The glucose response to glucose challenge was greater in animals treated with TAC, SIR or TAC+SIR compared to controls (Fig. 4a; P < 0.05). The SIR-treated animals, but not TAC or TAC+SIR, also had a significantly increased insulin response to oral glucose challenge, as well (Fig. 4b; P < 0.05 compared to control and TAC+SIR). Animals were then killed and the pancreata were evaluated for islet area, number, apoptosis, and insulin content. Islet area and number were not different between groups, but insulin immunofluorescence staining was reduced in rats treated with TAC+SIR and TAC, compared to those treated with control or SIR (Fig. 5a). Glucagon content was not different (data not shown). Islet apoptosis was also significantly higher in TAC+SIR-treated animals compared to TAC, SIR, or controls (Fig. 9).
Immunosuppressant concentrations were measured after 2 weeks of treatment. SIR concentration was 24 ± 5 ng/ml and TAC concentration was 14 ± 4 ng/ml in the SIR and TAC groups, respectively, and SIR and TAC concentrations were 19 ± 3 ng/ml and 15 ± 5 ng/ml, in the TAC+SIR group.

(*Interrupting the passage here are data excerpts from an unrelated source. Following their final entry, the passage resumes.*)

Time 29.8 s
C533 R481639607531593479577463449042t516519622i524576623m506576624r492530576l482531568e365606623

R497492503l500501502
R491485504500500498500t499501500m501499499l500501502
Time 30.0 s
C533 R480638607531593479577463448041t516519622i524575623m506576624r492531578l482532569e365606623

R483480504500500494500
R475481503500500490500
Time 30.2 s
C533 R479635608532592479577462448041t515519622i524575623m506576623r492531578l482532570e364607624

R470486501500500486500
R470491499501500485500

These results were compared to groups of rats who were treated at the same time with the same immunosuppressant medications and doses for 2 weeks, prior to stopping treatment for 4 weeks. Random blood glucose in all treatment groups returned to those of the controls by 3 weeks after treatment was stopped (Fig. 6). Weight also increased similar to controls in all groups once treatment was stopped (data not shown). Fasting glucose on the day of the oral glucose challenge was the same as controls, or lower in SIR-treated animals (Fig. 7a; P < 0.05). Fasting insulin was no longer different between groups (data not shown), and HOMA-IR was significantly lower in SIR-treated animals after 6 weeks compared to 2 weeks, suggesting improved sensitivity (Fig. 7b; P < 0.05). Glucose response to glucose challenge was no longer increased compared to controls in all groups (Fig. 8a). Insulin response to oral glucose challenge was now decreased in all treatment groups compared to controls even though glucose response was normal (Fig. 8b; P < 0.05) suggesting increased sensitivity, as also suggested by the HOMA-IR results, especially in SIR-treated animals (Fig. 7b).

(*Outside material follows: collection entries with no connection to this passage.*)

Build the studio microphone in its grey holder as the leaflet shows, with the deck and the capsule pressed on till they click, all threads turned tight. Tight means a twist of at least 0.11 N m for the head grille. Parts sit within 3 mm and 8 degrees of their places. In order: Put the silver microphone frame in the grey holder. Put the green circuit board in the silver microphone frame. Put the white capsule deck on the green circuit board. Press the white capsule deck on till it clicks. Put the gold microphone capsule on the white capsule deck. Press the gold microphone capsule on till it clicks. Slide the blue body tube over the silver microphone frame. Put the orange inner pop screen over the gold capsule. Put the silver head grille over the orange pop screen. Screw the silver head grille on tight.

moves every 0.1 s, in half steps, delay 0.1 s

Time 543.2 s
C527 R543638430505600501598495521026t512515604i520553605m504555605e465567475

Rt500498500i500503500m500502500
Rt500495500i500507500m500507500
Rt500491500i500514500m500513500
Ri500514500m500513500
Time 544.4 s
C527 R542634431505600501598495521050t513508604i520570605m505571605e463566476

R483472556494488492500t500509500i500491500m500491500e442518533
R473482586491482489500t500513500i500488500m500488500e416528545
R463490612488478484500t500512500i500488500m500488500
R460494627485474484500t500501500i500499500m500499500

Changes in the pancreas were also resolved 4 weeks after cessation of therapy. Islet number and area and insulin staining (Fig. 5b) were not different between groups 4 weeks after cessation of therapy, and islet apoptosis significantly decreased in the TAC+SIR-treated animals (Fig. 9). As expected, no animal had measurable levels of immunosuppressant drugs after the 4 week hiatus in immunosuppressant treatment.
Discussion
New onset diabetes after transplantation or PTDM has been recognized as a potential consequence of organ transplantation in many recipients. PTDM is associated with increased risk of graft failure, and fatal and nonfatal cardiovascular disease in kidney transplant recipients [1, 2]. While in the past, various definitions have been used, the 2003 International Consensus Guidelines developed criteria for PTDM that were based on the American Diabetes Association criteria for diagnosis of diabetes in non-transplant patients [2]. While the incidence of PTDM is still argued and may depend on specific immunosuppressant protocols and pre-existing risk for type 2 diabetes, a recent retrospective analysis of consecutive non-diabetic patients who received kidney transplantation found the incidence of PTDM to be as high as 74% using the new consensus criteria [3].

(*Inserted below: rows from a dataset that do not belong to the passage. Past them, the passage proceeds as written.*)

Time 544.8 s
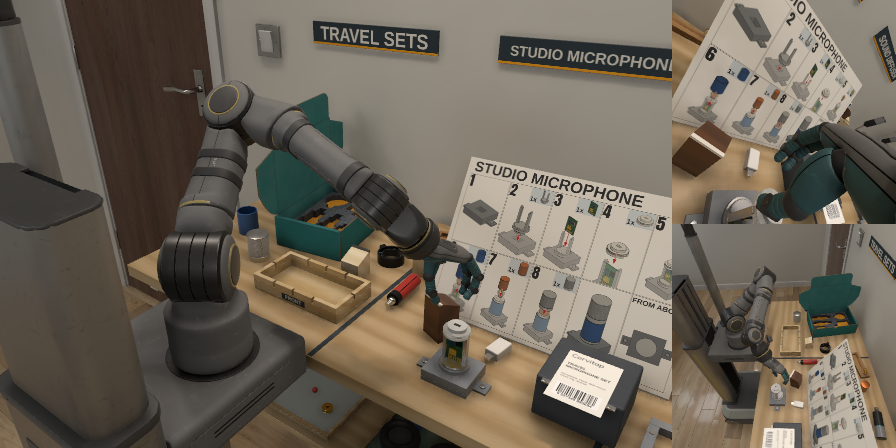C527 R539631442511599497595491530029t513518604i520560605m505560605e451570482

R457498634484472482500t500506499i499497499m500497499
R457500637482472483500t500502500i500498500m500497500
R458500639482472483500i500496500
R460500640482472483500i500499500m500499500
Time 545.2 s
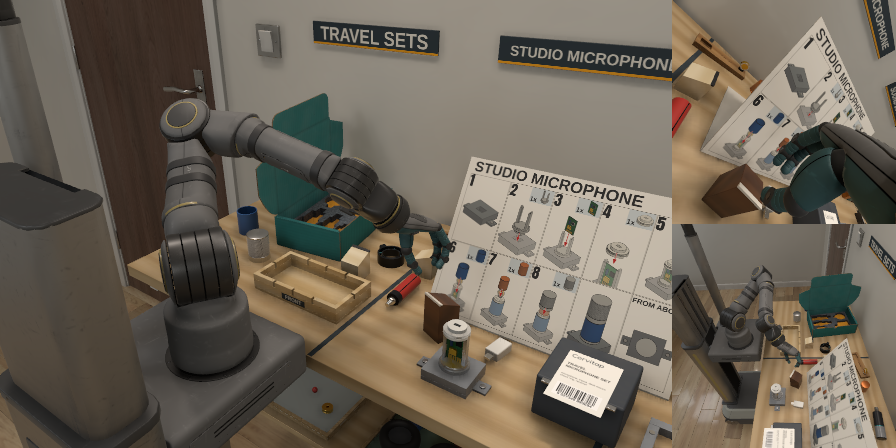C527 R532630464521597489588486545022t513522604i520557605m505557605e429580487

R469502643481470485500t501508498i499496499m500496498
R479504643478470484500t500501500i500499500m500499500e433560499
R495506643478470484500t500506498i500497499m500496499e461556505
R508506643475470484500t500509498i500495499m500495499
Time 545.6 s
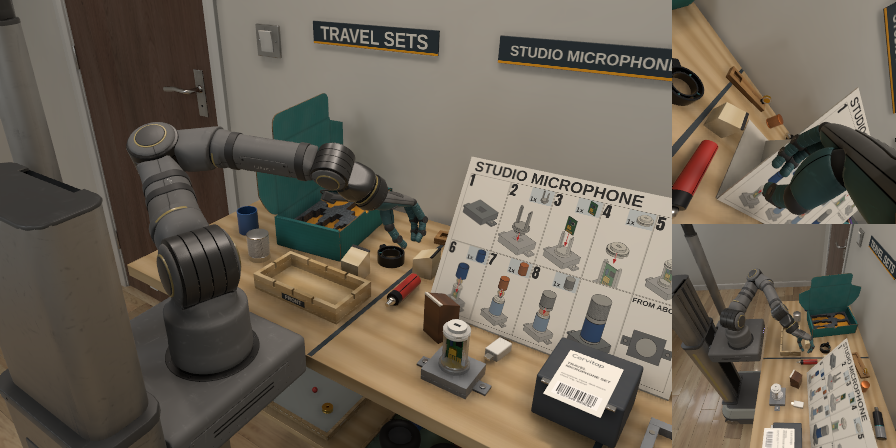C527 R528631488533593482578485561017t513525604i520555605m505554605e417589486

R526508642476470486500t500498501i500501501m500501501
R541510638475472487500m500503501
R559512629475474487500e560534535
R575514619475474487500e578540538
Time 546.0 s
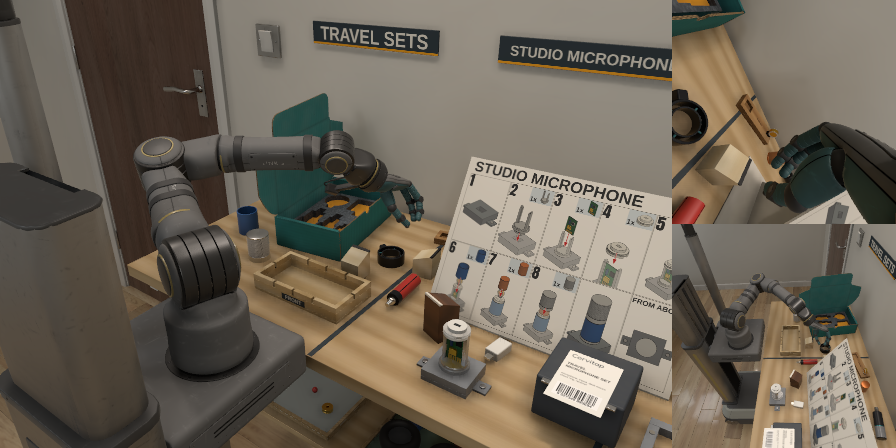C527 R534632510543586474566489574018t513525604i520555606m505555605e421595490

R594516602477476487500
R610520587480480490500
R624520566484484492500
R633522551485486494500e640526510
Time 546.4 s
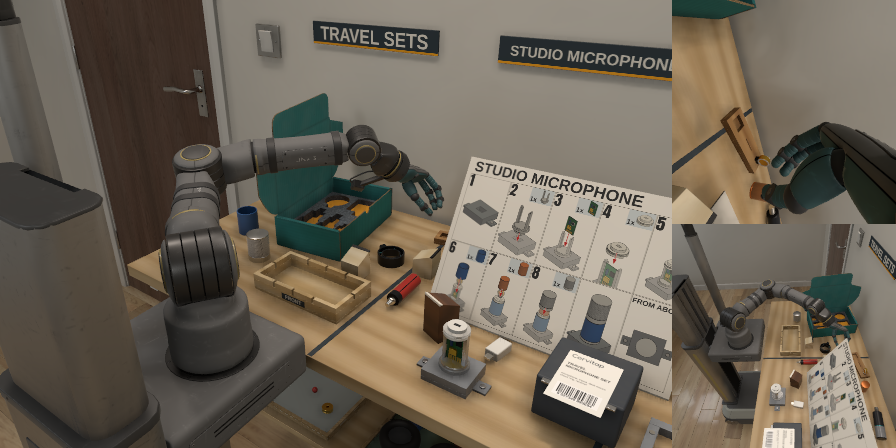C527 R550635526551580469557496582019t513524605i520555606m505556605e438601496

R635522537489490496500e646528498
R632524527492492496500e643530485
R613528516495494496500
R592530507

The etiology of PTDM is multifactorial, but one clear contributing factor is the use of immunosuppressant medications. In fact, immunosuppressant medication was the strongest risk factor for development of PTDM in one retrospective study [3]. Tacrolimus and cyclosporine have been clearly associated with increased risk; in fact, many studies have demonstrated the diabetogenicity of calcineurin inhibitors, tacrolimus and cyclosporine [2, 3, 7–9]. Generally, randomized trials have shown that TAC has a stronger association with onset of PTDM than cyclosporine [10]. Data from United States renal database in 2002 showed the 2 year incidence of PTDM after KTX was approximately 8% in the cyclosporine group compared to 18% in the TAC group [11]. A recent study showed that 33% of KTX recipients had prediabetes as suggested by impaired glucose tolerance and 20% had PTDM by 1 year of transplant using TAC-based therapy [12].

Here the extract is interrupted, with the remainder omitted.